暗号資産業界が支援する政治行動委員会(PAC)「Fairshake」に関連する2つの組織は、火曜日のミシガン州予備選での敗北を受けて、フロリダ、アラスカ、ワイオミングの下院・上院候補者を支援するため150万ドル超のメディア支出を公開した。
連邦選挙委員会(FEC)の木曜日時点の申告によると、Fairshake傘下のスーパーPAC「Defend American Jobs」と「Protect Progress」は合わせて150万ドルを共和・民主両党の候補者向け広告に投入した。これらの候補者の多くは、在任中にデジタル資産市場明確化(CLARITY)法に賛成票を投じている。CLARITY法は、証券取引委員会(SEC)と商品先物取引委員会(CFTC)の間で監督責任を明確に区分することにより、デジタル資産に関する連邦規制フレームワークを確立するものであり、この区分は暗号資産業界が長年明確化を求めてきたものである。(FEC申告書)
8月18日に予備選が予定されているアラスカの全州選挙区では、Defend American Jobsがニック・ベギッチ(Nick Begich)議員の再選を支援するメディアに50万ドル超を支出した。同スーパーPACは、フロリダ第16選挙区の共和党候補者シドニー・グルータース(Sydney Gruters)と、現職シンシア・ルミス(Cynthia Lummis)の退任で空席となるワイオミングの上院議席を目指すハリエット・ヘイゲマン(Harriet Hageman)議員に対しても、ほぼ同額を配分した。両州の予備選も8月18日に実施される。
ミシガン州予備選での挫折
今回の支出は、ミシガン州第13選挙区においてProtect Progressが支援した候補者が予備選で敗北した直後に発表されたものである。火曜日、民主党現職のシュリ・タネダール(Shri Thanedar)は、スーパーPACがタネダールのキャンペーンを支援するメディアに200万ドル超を投じたにもかかわらず、州議会議員ドナバン・マッキンニー(Donavan McKinney)に敗北した。タネダールの現在の議会任期は2027年1月まで続く。(Cointelegraph)
民主党側の支出と暗号資産投票記録
民主党側では、Protect Progressがフロリダ第23選挙区のロイス・フランケル(Lois Frankel)議員の再選を支援するため5万ドル超の支出を申告した。フランケル、ベギッチ、ヘイゲマンはいずれも在任中にGENIUS法およびCLARITY法の双方に賔成票を投じている。一方グルータースは、暗号資産やブロックチェーン政策に関する広範な公的発言は行っていないが、支援団体「Stand With Crypto」が実施した質問票調査において暗号資産市場構造法案への支持を表明している。(Stand With Crypto)
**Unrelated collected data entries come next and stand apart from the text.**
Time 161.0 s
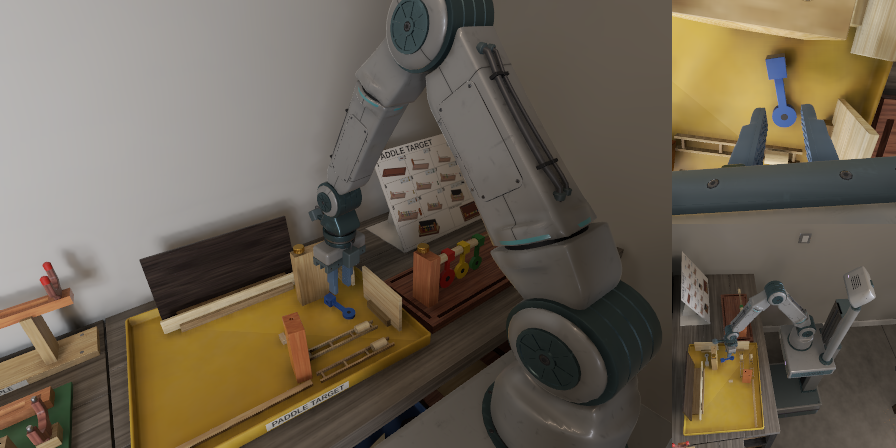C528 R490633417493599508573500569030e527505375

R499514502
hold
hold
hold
最新の申告は、Fairshakeや他の暗号資産業界と足並みを揃える組織がメディア投資を通じて米国選挙の結果に影響を与えようとするより広範な動向の一端を示すものである。Coinbase、Ripple、Andreessen Horowitzなどの主要業界企業の支援を受けたFairshakeは、2024年選挙サイクルにおいて上下両院の選挙戦に1億7000万ドル超を支出したと申告しており、これは同サイクルで最も資金力のあるスーパーPACのひとつに位置づけられ、現在の議会の構成にも影響を与えた可能性がある。
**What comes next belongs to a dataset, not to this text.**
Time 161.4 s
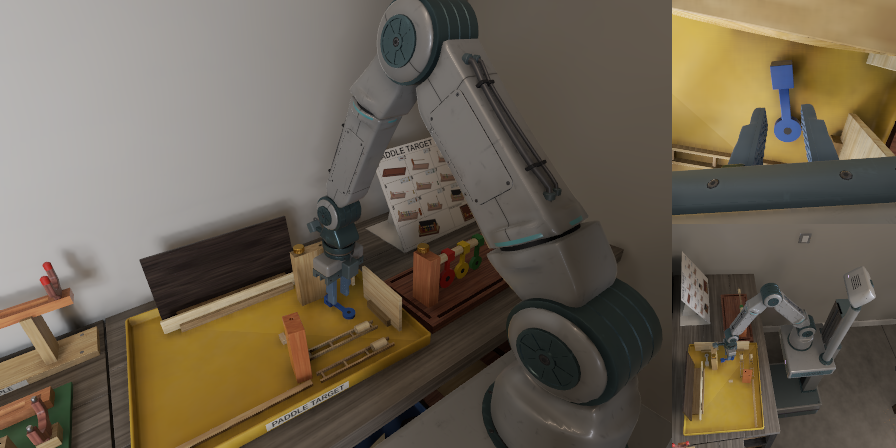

CLARITY法の採決が2026年中間選挙に影響の可能性
木曜日時点で、米国上院が1ヶ月間の休会に入る前にCLARITY法の採決を行うかどうかはなお不透明であった。しかし、議員が同法案にどう投票するかは、暗号資産業界がその再選キャンペーンに対して支援または反対のいずれの姿勢をとるかを左右する可能性がある。2026年には下院全435議席と上院33議席が争われる。(Cointelegraph)
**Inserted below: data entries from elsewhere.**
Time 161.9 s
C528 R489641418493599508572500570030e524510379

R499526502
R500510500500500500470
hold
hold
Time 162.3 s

1月にStand With Cryptoは、2026年の「主要な目標」を暗号資産市場構造法案を議会で成立させることだと表明した。同団体のコミュニティディレクター、メイソン・リノー(Mason Lynaugh)は11月にCointelegraphに対し、議員の同法案に対する投票が再選の見通しに影響を与える可能性があると述べた。Stand With Cryptoは、投票記録と公的発言に基づき、政治候補者を「暗号資産を強く支持」から「暗号資産に強く反対」までの尺度で評価しており、この評価はPACや業界団体が資金の配分先を決定する際に参照される可能性がある。